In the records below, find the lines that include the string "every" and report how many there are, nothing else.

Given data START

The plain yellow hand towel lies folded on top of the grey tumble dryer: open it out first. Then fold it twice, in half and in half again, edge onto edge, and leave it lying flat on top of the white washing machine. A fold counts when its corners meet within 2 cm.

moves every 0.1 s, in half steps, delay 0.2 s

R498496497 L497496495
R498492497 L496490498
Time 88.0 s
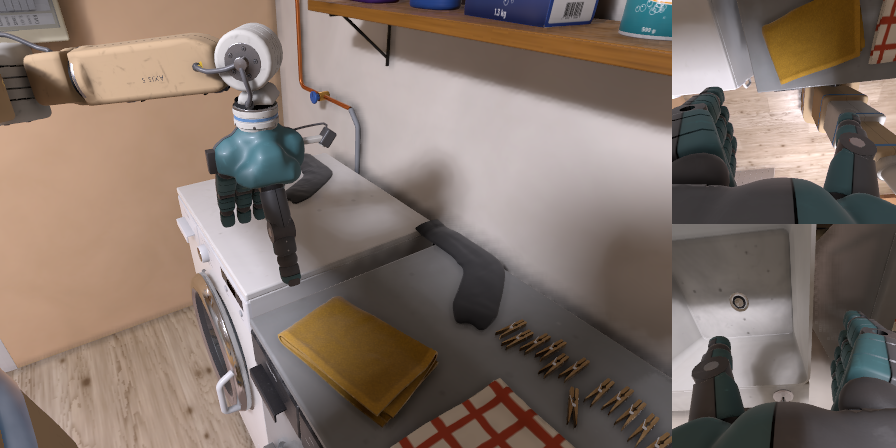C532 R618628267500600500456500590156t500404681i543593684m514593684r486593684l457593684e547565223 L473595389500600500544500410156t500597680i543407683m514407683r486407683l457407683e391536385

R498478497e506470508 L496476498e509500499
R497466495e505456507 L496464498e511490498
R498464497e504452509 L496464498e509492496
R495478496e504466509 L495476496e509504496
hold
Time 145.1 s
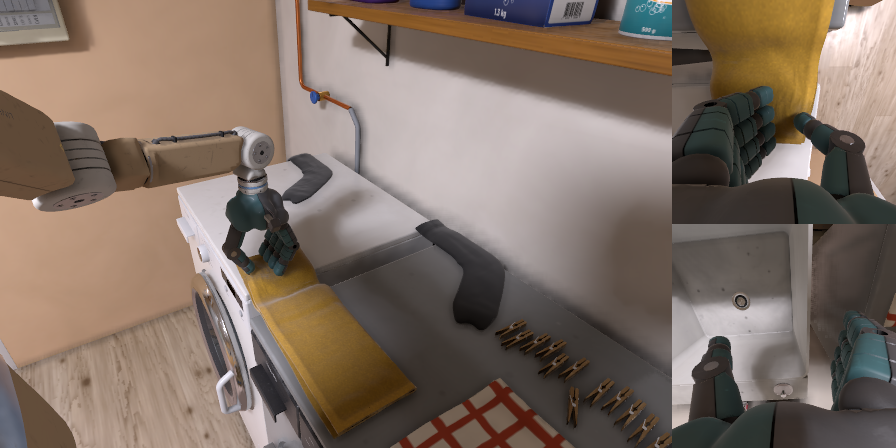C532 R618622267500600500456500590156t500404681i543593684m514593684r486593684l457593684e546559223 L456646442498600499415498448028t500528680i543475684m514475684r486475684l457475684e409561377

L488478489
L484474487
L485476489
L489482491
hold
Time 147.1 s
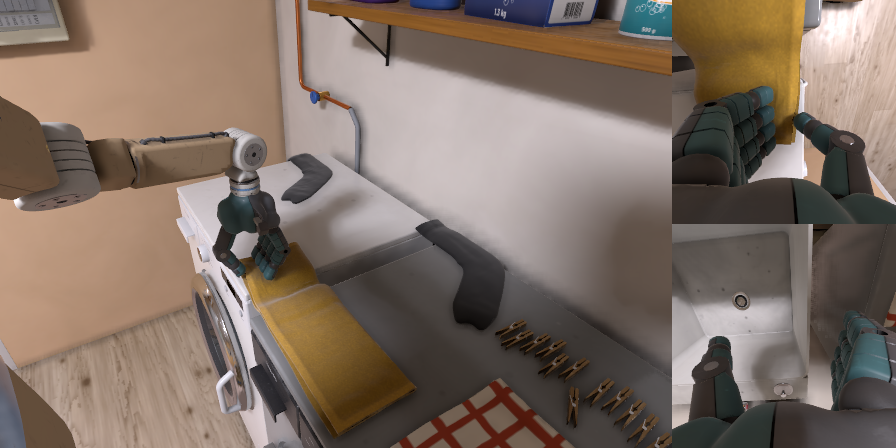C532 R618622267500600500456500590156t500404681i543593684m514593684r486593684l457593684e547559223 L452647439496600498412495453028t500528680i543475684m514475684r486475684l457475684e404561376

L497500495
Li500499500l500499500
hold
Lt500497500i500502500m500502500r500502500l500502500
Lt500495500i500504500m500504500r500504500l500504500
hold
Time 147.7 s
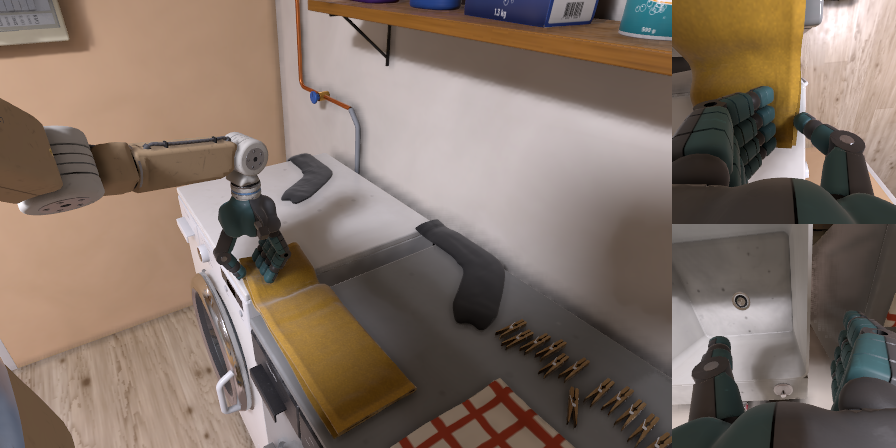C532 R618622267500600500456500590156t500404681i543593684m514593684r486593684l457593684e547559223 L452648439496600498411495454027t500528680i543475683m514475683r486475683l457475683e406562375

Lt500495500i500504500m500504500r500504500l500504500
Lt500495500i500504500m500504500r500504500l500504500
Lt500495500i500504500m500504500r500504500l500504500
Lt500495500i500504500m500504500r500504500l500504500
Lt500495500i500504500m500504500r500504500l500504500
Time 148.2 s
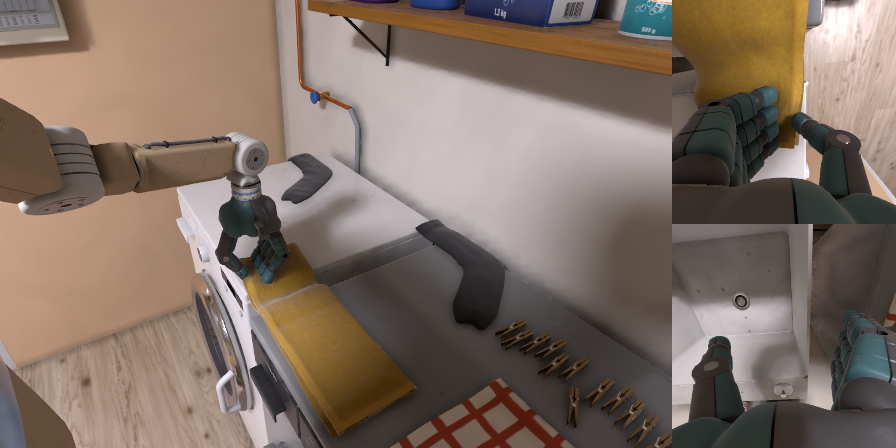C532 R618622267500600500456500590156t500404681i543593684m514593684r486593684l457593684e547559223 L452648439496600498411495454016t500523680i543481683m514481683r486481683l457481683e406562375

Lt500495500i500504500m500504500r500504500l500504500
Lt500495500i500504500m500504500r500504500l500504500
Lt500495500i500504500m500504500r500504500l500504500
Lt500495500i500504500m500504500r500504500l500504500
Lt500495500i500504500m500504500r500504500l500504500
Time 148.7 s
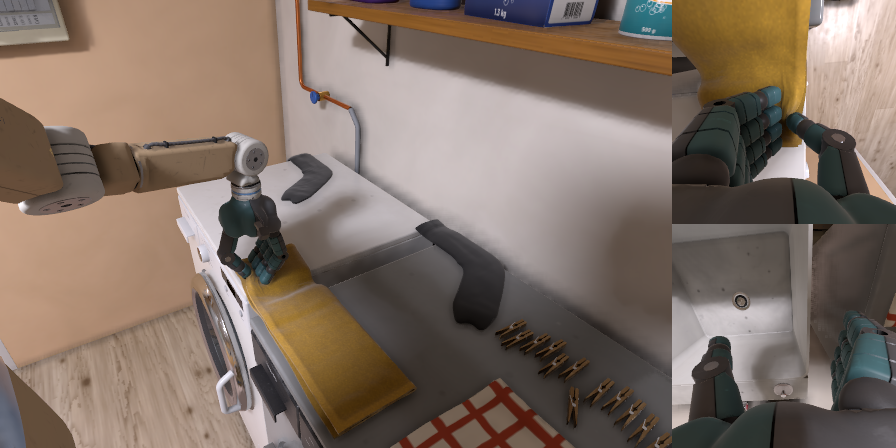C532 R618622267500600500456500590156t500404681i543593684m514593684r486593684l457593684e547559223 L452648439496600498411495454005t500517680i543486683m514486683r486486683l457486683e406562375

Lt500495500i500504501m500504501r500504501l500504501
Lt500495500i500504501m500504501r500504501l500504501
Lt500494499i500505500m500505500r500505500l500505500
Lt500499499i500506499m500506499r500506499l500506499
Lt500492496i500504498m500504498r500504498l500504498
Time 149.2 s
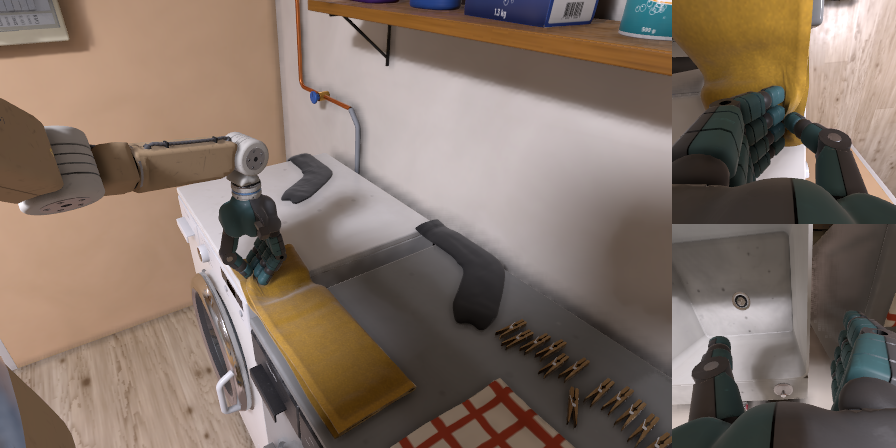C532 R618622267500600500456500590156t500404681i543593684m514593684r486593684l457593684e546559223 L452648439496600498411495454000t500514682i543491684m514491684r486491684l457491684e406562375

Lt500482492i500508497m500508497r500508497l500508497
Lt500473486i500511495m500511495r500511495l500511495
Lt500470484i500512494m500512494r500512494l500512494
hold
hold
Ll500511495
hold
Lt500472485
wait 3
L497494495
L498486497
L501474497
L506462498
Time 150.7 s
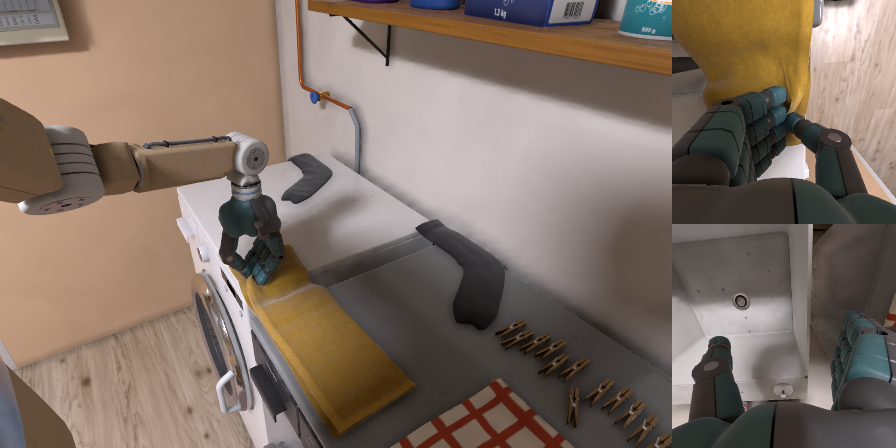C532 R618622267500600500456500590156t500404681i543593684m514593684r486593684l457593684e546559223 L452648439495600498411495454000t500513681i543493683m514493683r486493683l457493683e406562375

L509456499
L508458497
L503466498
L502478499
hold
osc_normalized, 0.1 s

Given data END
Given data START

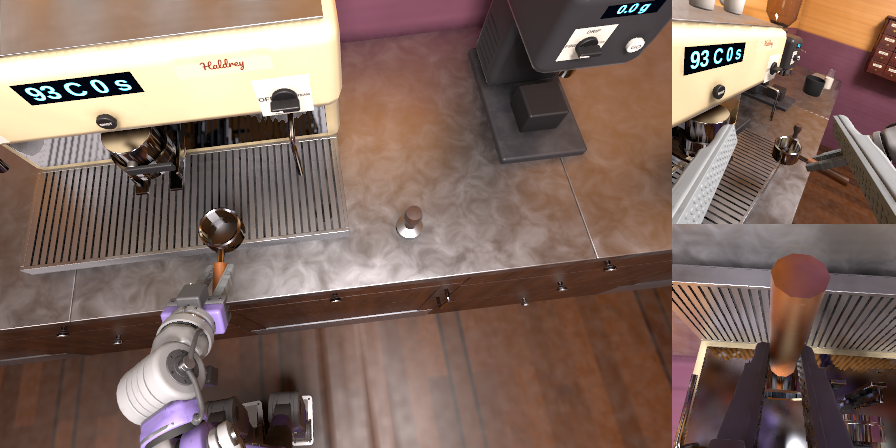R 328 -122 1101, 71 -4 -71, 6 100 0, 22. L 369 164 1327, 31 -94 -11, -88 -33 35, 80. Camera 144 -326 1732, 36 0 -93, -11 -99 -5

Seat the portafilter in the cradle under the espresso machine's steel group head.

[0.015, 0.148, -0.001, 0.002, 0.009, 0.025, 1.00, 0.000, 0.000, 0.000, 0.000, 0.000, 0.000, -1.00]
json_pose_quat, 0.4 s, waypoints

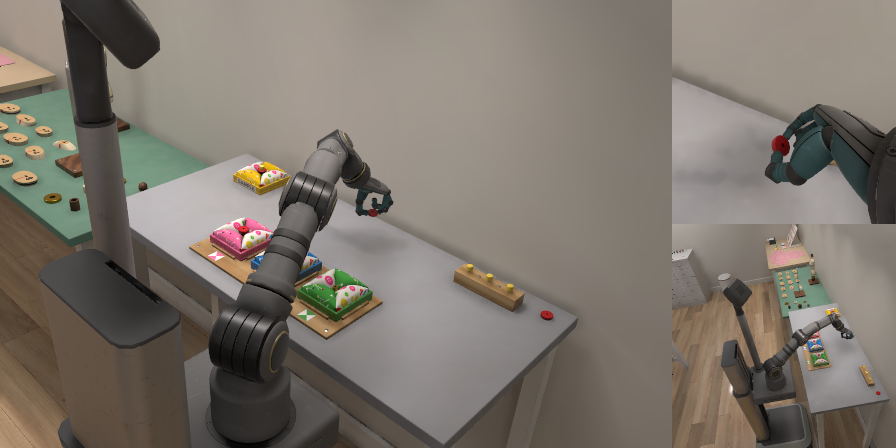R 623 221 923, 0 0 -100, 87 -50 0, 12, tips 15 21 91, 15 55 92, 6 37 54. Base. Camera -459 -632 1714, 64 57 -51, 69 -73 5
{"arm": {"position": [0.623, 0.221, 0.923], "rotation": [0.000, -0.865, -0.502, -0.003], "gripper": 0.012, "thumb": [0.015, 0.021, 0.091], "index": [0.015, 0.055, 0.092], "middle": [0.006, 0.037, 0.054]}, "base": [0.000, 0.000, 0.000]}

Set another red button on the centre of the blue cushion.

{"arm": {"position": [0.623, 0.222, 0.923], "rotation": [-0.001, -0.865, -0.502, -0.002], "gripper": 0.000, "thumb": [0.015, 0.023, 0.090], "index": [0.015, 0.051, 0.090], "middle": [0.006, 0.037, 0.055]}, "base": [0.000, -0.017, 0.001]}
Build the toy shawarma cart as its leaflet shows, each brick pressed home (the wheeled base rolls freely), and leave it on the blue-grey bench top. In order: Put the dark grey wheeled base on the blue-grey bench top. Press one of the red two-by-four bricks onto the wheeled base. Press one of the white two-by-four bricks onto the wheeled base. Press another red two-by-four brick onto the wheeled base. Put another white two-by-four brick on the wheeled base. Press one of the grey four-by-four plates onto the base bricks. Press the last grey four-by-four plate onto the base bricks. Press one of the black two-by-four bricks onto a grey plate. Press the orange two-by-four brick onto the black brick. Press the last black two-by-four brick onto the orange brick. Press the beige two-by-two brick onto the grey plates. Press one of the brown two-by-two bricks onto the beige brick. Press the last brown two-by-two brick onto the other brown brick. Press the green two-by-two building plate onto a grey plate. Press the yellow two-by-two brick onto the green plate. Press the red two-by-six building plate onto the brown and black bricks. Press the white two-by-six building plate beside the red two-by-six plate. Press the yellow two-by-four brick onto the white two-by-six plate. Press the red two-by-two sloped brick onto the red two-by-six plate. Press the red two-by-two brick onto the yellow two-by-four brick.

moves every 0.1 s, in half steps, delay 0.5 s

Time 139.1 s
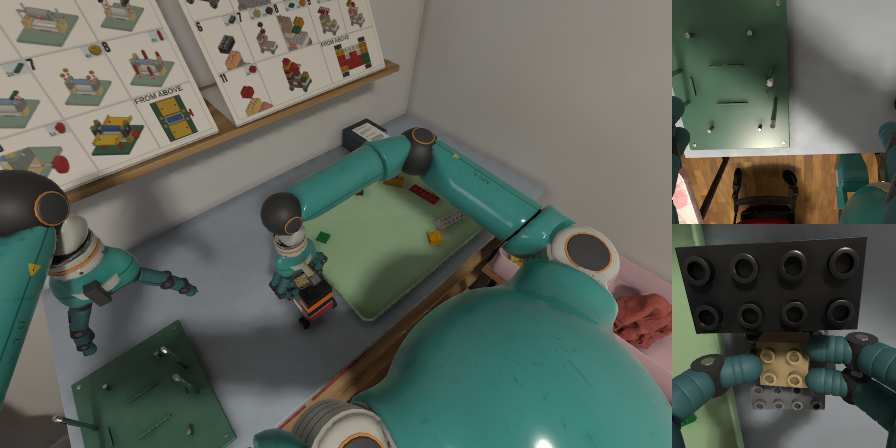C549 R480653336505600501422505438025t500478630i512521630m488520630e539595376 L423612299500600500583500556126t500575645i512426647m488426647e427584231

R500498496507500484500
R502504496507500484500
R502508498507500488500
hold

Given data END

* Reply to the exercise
2